MONTHLY Dollar euro chart:

The market has been going sideways for a year and two months – pinned beneath the 1.18/20 band of resistance.

But note the importance of the 1.01 level.

That is support from two diagonals: one falling and one rising.

But if that level broke, there would be no support until 0.8437 and then 0.7033.

 Daily Dollar Euro chart

There no doubt that the Dollar’s recent strength has been impressive but not so much so that the market has broken the channel from early December.

Yet.

The critical breakout point is the diagonal just beneath the market at 1.1 or so.

A break of that and the Euro bears would excited.

FUNDAMENTALS:

The recent Dollar rally, especially against the Euro, has got the Dollar Bulls excited once more.  But a close look reveals the Dollar hasn’t even made it back to the levels it was range trading around even a few months earlier. So should we see the current move as just a brief correction or is the Dollar set for a meaningful rally?

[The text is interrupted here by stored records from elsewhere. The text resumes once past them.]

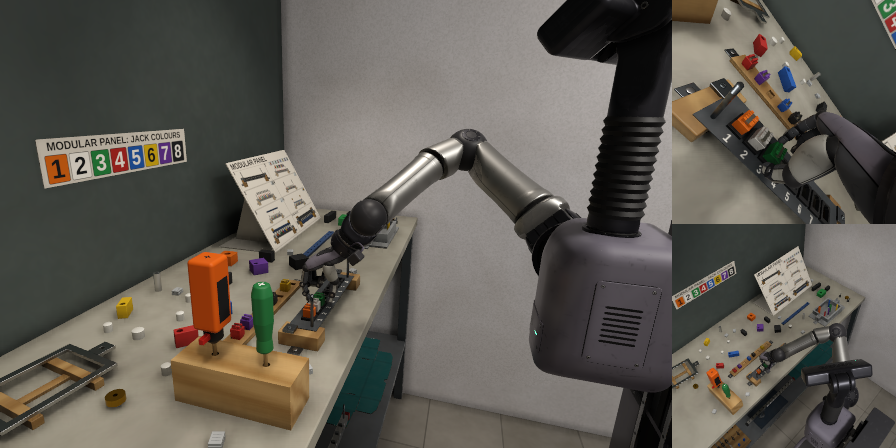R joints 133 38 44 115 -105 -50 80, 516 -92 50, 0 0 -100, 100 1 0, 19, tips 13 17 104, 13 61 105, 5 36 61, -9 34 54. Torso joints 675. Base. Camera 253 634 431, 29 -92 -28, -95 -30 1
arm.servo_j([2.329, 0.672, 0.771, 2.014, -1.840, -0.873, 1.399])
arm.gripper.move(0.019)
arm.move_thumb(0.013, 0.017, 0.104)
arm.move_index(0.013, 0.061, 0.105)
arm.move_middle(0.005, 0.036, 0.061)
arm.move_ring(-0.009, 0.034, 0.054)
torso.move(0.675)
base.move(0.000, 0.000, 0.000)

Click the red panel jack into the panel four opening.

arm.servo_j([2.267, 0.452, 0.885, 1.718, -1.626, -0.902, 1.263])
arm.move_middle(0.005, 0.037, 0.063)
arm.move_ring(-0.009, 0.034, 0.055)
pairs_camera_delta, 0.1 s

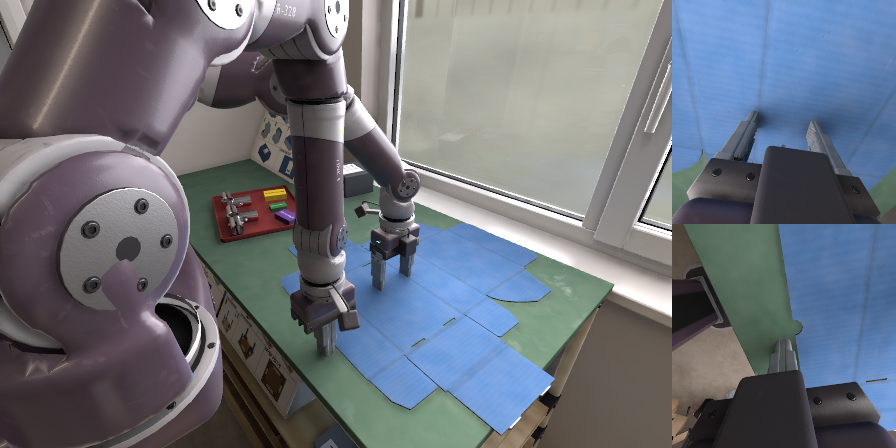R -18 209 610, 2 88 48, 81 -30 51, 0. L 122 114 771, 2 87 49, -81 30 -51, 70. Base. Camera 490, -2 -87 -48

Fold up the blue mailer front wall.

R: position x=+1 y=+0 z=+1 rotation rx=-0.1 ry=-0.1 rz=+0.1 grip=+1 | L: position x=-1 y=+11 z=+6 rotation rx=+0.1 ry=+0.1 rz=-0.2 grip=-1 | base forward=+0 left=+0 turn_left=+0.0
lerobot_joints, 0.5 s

The Dollar’s period of weakness against the Euro began almost immediately after the Fed delivered its first rate hike in December 2015, almost immediately after they moved policy, US data turned weak, and as the months rolled on the Fed adopted a dovish tone which seemed to push any further hikes back into 2017.

But US data has turned the corner and although the US economy is yet to pick up speed, the Fed is again confident it will. Indeed, last week’s New Home sales report was the strongest since before the financial crisis and if today’s non-farm payroll report meets or beats consensus the Fed will judge it sees enough evidence to hike rates.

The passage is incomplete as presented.